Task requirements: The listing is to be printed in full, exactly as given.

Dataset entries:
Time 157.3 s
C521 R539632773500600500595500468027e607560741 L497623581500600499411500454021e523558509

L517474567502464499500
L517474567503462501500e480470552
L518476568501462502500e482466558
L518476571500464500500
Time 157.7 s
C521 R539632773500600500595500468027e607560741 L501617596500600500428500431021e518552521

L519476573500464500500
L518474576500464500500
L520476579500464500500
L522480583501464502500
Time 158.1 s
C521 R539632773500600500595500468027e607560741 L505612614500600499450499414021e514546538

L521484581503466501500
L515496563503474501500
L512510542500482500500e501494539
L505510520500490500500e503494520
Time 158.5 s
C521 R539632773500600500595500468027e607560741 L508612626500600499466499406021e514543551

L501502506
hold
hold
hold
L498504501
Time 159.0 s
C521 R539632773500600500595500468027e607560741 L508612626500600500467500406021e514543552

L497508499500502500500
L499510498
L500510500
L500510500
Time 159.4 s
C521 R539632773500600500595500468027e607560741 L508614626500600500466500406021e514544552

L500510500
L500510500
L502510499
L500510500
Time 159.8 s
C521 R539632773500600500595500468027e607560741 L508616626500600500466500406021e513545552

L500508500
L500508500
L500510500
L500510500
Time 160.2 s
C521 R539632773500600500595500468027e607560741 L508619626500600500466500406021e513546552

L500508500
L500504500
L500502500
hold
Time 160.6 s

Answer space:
Time 157.3 s
C521 R539632773500600500595500468027e607560741 L497623581500600499411500454021e523558509

L517474567502464499500
L517474567503462501500e480470552
L518476568501462502500e482466558
L518476571500464500500
Time 157.7 s
C521 R539632773500600500595500468027e607560741 L501617596500600500428500431021e518552521

L519476573500464500500
L518474576500464500500
L520476579500464500500
L522480583501464502500
Time 158.1 s
C521 R539632773500600500595500468027e607560741 L505612614500600499450499414021e514546538

L521484581503466501500
L515496563503474501500
L512510542500482500500e501494539
L505510520500490500500e503494520
Time 158.5 s
C521 R539632773500600500595500468027e607560741 L508612626500600499466499406021e514543551

L501502506
hold
hold
hold
L498504501
Time 159.0 s
C521 R539632773500600500595500468027e607560741 L508612626500600500467500406021e514543552

L497508499500502500500
L499510498
L500510500
L500510500
Time 159.4 s
C521 R539632773500600500595500468027e607560741 L508614626500600500466500406021e514544552

L500510500
L500510500
L502510499
L500510500
Time 159.8 s
C521 R539632773500600500595500468027e607560741 L508616626500600500466500406021e513545552

L500508500
L500508500
L500510500
L500510500
Time 160.2 s
C521 R539632773500600500595500468027e607560741 L508619626500600500466500406021e513546552

L500508500
L500504500
L500502500
hold
Time 160.6 s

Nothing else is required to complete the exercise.